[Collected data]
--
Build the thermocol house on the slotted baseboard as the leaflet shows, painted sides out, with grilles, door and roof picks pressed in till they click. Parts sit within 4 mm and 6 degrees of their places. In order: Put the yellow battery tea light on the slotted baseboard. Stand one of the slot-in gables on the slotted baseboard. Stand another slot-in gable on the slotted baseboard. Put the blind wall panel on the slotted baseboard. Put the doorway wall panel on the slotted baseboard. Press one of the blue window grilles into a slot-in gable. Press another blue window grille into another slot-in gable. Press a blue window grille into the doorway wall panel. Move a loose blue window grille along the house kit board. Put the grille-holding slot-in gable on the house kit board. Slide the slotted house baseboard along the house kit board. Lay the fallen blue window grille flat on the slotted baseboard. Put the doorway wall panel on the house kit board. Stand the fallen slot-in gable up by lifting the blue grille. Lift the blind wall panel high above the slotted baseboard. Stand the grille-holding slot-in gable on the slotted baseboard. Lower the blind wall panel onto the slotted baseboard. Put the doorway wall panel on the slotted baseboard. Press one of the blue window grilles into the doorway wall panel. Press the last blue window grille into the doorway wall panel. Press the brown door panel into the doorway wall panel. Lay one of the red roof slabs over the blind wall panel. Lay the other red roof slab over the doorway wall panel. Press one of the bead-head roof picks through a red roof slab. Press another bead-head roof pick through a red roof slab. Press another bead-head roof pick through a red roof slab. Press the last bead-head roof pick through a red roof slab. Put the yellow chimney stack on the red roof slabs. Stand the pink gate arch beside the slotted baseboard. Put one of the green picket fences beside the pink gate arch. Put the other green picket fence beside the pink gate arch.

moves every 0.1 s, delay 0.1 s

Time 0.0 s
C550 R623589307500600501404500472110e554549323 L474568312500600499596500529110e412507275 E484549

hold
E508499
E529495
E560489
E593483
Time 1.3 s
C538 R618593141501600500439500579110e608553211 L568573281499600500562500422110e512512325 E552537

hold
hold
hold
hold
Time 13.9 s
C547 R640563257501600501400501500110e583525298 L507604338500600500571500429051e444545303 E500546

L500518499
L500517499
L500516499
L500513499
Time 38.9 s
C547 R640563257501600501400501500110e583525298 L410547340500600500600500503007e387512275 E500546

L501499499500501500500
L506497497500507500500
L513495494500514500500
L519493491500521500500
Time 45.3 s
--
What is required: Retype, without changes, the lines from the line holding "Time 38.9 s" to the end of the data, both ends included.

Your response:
Time 38.9 s
C547 R640563257501600501400501500110e583525298 L410547340500600500600500503007e387512275 E500546

L501499499500501500500
L506497497500507500500
L513495494500514500500
L519493491500521500500
Time 45.3 s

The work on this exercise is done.